La pretensión de un saber no ideológico es ya ideológico , ubicarse en el lugar de la objetividad es ya una ideología que se sostiene en la evidencia de la verdad más axiomática y por lo tanto  la mejor lograda y enmascarada en las verdades más obvias: una habitación luminosa es mejor que una oscura y húmeda por ejemplo. Ir más allá de las subjetividades y los gustos imaginarios amparados  en la objetividad  no evita tocar la puerta a la ideología. En fachada+luz+sombra+temperatura+ambiente+función+… la suma de las partes no es igual al todo, existe un resto que se escapa.
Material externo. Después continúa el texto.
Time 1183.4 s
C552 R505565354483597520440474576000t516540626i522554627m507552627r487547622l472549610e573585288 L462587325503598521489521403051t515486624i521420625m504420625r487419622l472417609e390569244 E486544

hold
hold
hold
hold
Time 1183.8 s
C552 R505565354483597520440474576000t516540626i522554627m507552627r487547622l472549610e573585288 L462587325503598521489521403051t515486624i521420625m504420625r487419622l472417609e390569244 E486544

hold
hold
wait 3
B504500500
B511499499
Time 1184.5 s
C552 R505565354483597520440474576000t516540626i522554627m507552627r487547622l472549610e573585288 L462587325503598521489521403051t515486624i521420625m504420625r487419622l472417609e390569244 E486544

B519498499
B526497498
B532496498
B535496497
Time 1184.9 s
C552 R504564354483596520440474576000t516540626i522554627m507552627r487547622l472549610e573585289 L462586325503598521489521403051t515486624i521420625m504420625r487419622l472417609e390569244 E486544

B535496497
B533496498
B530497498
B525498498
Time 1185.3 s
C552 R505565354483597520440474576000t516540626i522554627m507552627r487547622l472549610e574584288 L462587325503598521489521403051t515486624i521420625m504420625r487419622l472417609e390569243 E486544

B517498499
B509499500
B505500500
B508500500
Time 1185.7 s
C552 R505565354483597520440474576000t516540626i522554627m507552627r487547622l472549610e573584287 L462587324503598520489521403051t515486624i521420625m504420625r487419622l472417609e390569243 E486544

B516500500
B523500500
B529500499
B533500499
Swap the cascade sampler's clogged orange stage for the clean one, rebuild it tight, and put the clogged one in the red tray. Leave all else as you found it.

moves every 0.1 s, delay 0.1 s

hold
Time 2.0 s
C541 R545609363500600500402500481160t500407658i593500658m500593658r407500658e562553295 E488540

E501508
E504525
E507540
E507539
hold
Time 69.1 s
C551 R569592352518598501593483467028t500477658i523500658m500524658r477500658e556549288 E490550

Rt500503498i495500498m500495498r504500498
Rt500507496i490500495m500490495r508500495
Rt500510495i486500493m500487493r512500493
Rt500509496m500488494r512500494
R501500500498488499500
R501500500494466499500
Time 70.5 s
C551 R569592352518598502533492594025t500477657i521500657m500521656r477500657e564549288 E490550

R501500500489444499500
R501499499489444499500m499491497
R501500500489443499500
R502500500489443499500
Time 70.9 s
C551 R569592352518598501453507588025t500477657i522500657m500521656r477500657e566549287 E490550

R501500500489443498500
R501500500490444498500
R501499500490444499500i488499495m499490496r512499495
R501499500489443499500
Todo quehacer humano está atravesado por la imposibilidad de colocarse por fuera de nuestra condición de sujetos, no existe metalenguaje. La posición de la objetividad es la pretensión ideológica de la ciencia, nuevo dogma en nombre del cual empezamos nuevas cruzadas. ¿Dónde puede ubicarse el saber arquitectónico en relación a la ciencia, a la técnica, al arte o a otro discurso? Pensar ¿qué es la arquitectura? Es quizás una respuesta que cada arquitecto pueda resolver en su enfrentamiento con la hoja en blanco. Pensar qué es ser arquitecto es quizás empezar a serlo. La arquitectura es un campo fértil de la creación humana y en los efectos que tiene en nuestras vidas. Si se quiere esperar que la propuesta arquitectónica pase de ser un reflejo de su contexto para pasar a ser protagonista del devenir histórico es importante que se cuestione a sí misma para preguntarnos como habitamos y construimos el mundo.